The New Neutrality

Countries join alliances, or entities such as the European Union, because these groups make the benefits and obligations of membership as unambiguous as anything in international relations can be. For Germany and South Korea, however, ties to historic alliances – NATO and the US, respectively – appear to be changing before our eyes.

TOKYO – Throughout the Cold War, the Soviet Union used every imaginable threat and inducement – including the ultimate prize of reunification – to bring about a neutral Germany. But German leaders of both the left and the right, from Konrad Adenauer to Willy Brandt, spurned every Soviet offer. Will authoritarian mercantilism now succeed where communism failed?

Countries join alliances, or entities such as the European Union, because these groups make the benefits and obligations of membership as unambiguous as anything in international relations can be. For Germany and South Korea, however, relationships with historic allies – NATO and the United States, respectively – appear to be changing before our eyes.
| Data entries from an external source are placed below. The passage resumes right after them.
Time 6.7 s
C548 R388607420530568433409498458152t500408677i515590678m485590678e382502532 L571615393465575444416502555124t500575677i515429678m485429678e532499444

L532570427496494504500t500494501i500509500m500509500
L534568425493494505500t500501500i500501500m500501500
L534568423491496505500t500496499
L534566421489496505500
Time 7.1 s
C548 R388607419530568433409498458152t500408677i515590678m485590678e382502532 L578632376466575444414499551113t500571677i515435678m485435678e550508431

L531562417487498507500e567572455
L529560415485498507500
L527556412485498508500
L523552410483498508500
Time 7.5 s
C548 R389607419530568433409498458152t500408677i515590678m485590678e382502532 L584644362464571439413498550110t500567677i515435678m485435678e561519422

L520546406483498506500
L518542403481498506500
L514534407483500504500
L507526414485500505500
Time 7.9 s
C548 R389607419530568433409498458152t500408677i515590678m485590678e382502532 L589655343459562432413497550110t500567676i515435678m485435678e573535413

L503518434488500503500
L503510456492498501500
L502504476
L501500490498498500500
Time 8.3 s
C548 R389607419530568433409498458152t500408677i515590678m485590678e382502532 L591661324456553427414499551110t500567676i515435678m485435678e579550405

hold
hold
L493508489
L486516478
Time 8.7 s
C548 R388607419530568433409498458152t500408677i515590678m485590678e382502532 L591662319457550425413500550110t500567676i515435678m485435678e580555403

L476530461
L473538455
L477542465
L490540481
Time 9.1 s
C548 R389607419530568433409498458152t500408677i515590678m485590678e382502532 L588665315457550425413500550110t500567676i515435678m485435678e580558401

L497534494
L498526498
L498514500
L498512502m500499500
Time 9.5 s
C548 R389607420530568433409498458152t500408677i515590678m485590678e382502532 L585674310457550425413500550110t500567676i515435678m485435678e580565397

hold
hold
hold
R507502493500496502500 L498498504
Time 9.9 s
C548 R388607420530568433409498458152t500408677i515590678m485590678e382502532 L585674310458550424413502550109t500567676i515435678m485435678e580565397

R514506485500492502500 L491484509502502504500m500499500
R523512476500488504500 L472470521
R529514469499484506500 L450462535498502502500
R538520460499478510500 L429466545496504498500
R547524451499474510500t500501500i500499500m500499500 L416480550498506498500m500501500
Through their huge purchases of goods, with promises of even more to come, today’s authoritarian/mercantilist regimes in Russia and China may be about to achieve by commerce what the Soviets could not achieve by bribery and threats. And the scale of that commerce is breathtaking, with German exports to China growing from $25.9 billion a decade ago to $87.6 billion in 2011, while South Korea’s exports have increased from $53 billion to $133 billion during the same period of time.